В надежде получить второй пирог в мешковине я должен был молчать. И к тому же единственная вещь, которая не имеет цены, - это дружба.
Итак, я возвратился к себе в хижину и принялся ждать.
После полудня был принесён пирог, завёрнутый в другую картину Гогена. Она оказалась в ещё более плачевном состоянии, чем предыдущая. Казалось даже, что кто-то царапал полотно ножом. Я чуть не кинулся к Таратонге, но удержался. Назавтра я пришёл к ней и сказал, что её пирог был лучшим, какой мне приходилось когда-либо едать.
Она снисходительно улыбнулась и набила трубку.
В течение следующей недели я получил три пирога, завёрнутые в три полотна Гогена. Я переживал дивное время. Моя душа пела - не найду другого слова, чтобы описать часы интенсивного художественного волнения, в котором жил.
Потом пироги доставлялись, но уже незавёрнутые.
Я полностью лишился сна. Кончились ли полотна или Таратонга просто-напросто забывала ими оборачивать? Я чувствовал себя уязвлённым и даже слегка негодовал. Надо, на самом деле, признать, что, несмотря на все их достоинства, туземцы Тараторы имеют также несколько серьёзных недостатков, среди коих - известная легкомысленность, из-за чего на них никогда нельзя положиться полностью. Я проглотил горсть пилюль, чтобы успокоиться, и попытался найти повод поговорить с Таратонгой, не привлекая её внимания к её же невежеству. В конце концов я избрал откровенность и отправился к своей подруге.

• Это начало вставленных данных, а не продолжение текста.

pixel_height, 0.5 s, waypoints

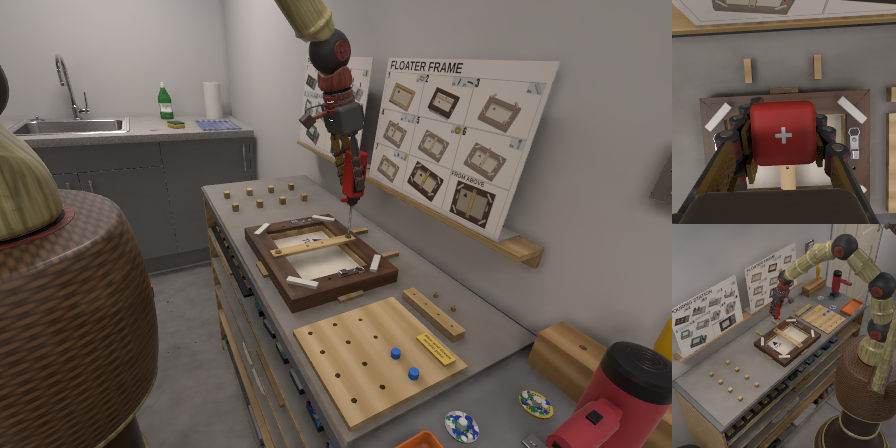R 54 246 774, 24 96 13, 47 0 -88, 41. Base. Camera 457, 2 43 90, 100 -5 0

- Таратонга, - сказал я, - ты несколько раз посылала мне пироги. Они изумительны. Но, кроме того, они были завёрнуты в раскрашенную мешковину, которая меня как-то заинтересовала: я так люблю весёленькие цвета. Откуда они у тебя? И есть ли ещё?
- А-а, это ... - протянула Таратонга с безразличным видом. - У моего дедушки их была целая куча.

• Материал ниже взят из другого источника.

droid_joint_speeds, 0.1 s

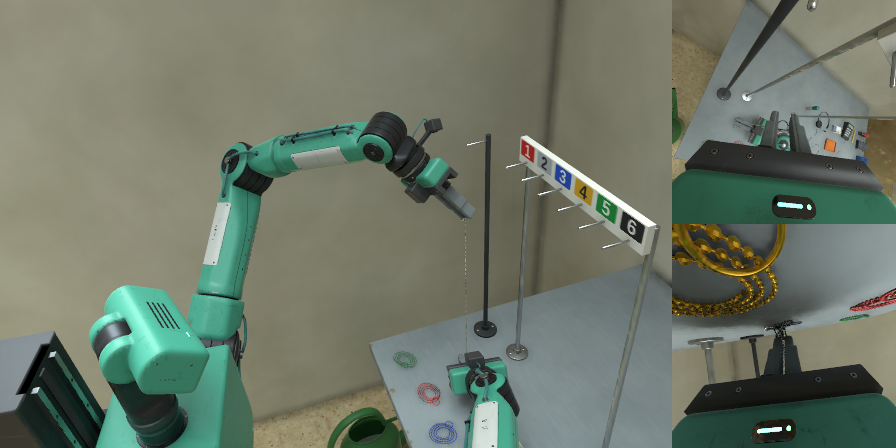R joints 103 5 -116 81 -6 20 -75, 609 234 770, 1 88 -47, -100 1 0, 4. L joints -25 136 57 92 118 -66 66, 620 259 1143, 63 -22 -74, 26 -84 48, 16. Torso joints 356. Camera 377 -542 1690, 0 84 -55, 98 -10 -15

- Целая ... куча? - пробормотал я.
- Ну да, ему отдал их какой-то француз, который забавлялся раскрашиванием мешковины в разные цвета. Там, должно быть, ещё чего-то осталось.

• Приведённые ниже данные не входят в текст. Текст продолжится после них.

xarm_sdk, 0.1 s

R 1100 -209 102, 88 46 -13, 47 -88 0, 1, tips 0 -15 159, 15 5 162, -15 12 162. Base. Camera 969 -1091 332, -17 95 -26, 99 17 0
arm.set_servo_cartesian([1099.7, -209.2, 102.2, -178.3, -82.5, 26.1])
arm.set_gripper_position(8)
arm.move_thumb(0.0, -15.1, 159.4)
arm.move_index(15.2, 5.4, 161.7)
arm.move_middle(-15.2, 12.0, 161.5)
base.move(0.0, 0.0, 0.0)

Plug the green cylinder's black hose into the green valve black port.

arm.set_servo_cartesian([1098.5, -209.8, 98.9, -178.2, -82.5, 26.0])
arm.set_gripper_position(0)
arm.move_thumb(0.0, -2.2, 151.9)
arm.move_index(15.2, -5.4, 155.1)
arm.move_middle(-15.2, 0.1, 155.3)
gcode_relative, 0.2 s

- И много? - я задохнулся.
- А! Не знаю. Ты можешь их увидеть. Идём.
Она провела меня в сарай, полный сухой рыбы и копры. На земле, посыпанной песком, валялось с дюжину картин Гогена. Все они были нарисованы на мешковине и сильно пострадали, Но несколько - в довольно сносном состоянии. Я побледнел, ноги едва меня держали.
«Бог мой, - подумал я снова. - Сколь много потеряло бы человечество, не занеси меня сюда. Такое культурное богатство! Миллионов на тридцать...»
- Бери их, если хочешь, - нарушила молчание Таратонга.
И тогда ужасная борьба началась в моей душе. Я знал бескорыстие этих чудесных людей и я не хотел внедрять в умы островитян липкие, меркантильные понятия цены или там прибыли, которые уже сковали холодом столько райских уголков на земле. Но все предрассудки нашей цивилизации, вопреки моей воле, словно на якоре державшиеся во мне, мешали принять такой подарок и ничего не дать взамен. Одним движением я сорвал с запястья золотые часы и протянул их Таратонге.
- Разреши мне тоже сделать тебе подарок.
- Нам не нужна здесь эта штука, чтобы знать время, - сказала она. - Нам достаточно лишь взглянуть на солнце.
И тут я принял тяжкое решение.
- Таратонга, - промямлил я - к сожалению, я обязан вернуться во Францию. Мне повелевают сделать это причины гуманитарного характера. Корабль приходит как раз через неделю, и я покину вас. Я принимаю твой подарок. Но при условии, что ты позволишь мне сделать что-нибудь для тебя и твоих близких. У меня есть немного денег. О! Совсем даже немного. Позволь оставить их вам. Вы же нуждаетесь как-никак в инструментах, в лекарствах...
- Как тебе угодно, - невозмутимо отвечала она.
Я вручил семьсот тысяч франков своей подруге, затем подобрал картины и поспешил к своей хижине. В ожидании корабля я провёл беспокойные дни. Для некоторых художественных натур характерно, что эгоистического созерцания красоты для них недостаточно, они испытывают жгучую потребность разделить свою радость с себе подобными. Я торопился во Францию, чтобы навестить торговцев картинами и предложить им мои сокровища. Единственно, что раздражало меня, это наглость государства, недрогнувшей рукой забирающего себе тридцать или сорок процентов с продажной цены. Вот оно, вторжение цивилизации в самую деликатную область этого мира - в область красоты.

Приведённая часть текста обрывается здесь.